Joomla! is easy for non-administrators to use and there are a huge number of third-party themes and extensions. I've gotten absolutely great support at There are also third parties who will do support for you.

If theming is an issue, I checked this a year ago or so and even commercial Drupal themes were very, very few at the time. Make sure to watch for security updates no matter what you get, but particularly on Joomla. I don't live in a technology haven, but the web design people I've talked with seemed to have a strong preference for Joomla over other open source CMS systems, so keep that in mind if you'll be outsourcing any design work.
posted by cnc at 3:24 PM on November 26, 2008

Look at Django. It isn't an application, so it doesn't do anything out of the box. It is a framework and it does a lot to make creating a CMS easy. First off, it auto generates an admin interface from your datamodel, and then let's you tweak it by reordering and grouping the fields, adding custom labels and help text, etc. It has an authentication system built in that integrates with the admin interface. There are generic views for lists and details about objects, help for pagination and more. It makes it easy to produce rSS feeds, and google sitemaps of your content.

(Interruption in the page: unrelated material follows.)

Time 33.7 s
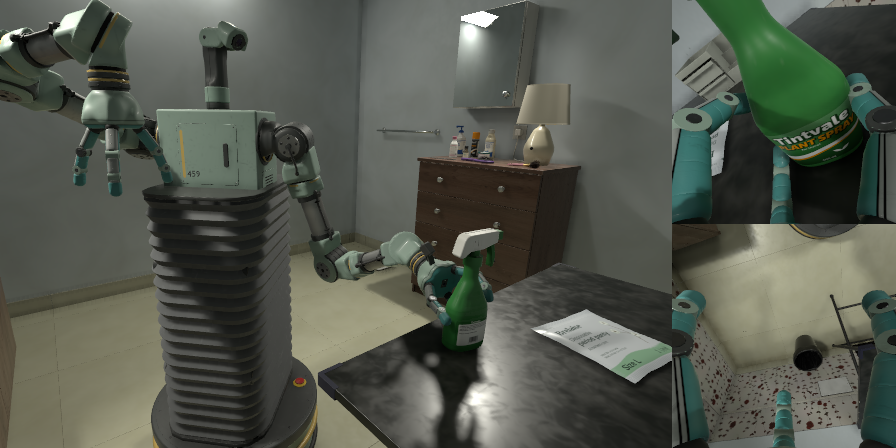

Actually there is also very basic CMS functionality for pages that are just blobs of HTML. You'd need to create templates and do a little configuration to use it.

There are also a lot of third party bits that can be incorporated easily, including various CMSs.

I'm not a developer. I spent a fair amount of time playing with Drupal a year or two ago and reached a point quickly where nothing worked quite like I wanted to, and yet, I didnt really know how to start customizing it beyond what you could do via the web UI.

It took more to get started with Django, but I felt more comfortable customizing it because I'd assembled the parts myself.
posted by Good Brain at 4:24 PM on November 26, 2008 [1 favorite]

I've dealt with Drupal and Joomla! (currently on the latter). Joomla! is easier to get started on, though I'm not sure about scaling. Also, Joomla tends to be a bit more up-to-date with their documentation AFAIK; Drupal's documentation, on the other hand, is still lacking for version 6 (probably because version 5 is still widely supported/distributed).

My advice would be to try out the two CMSes' demos. I'm not familiar with other CMSes, but these two are pretty much guaranteed to be around for a very long time.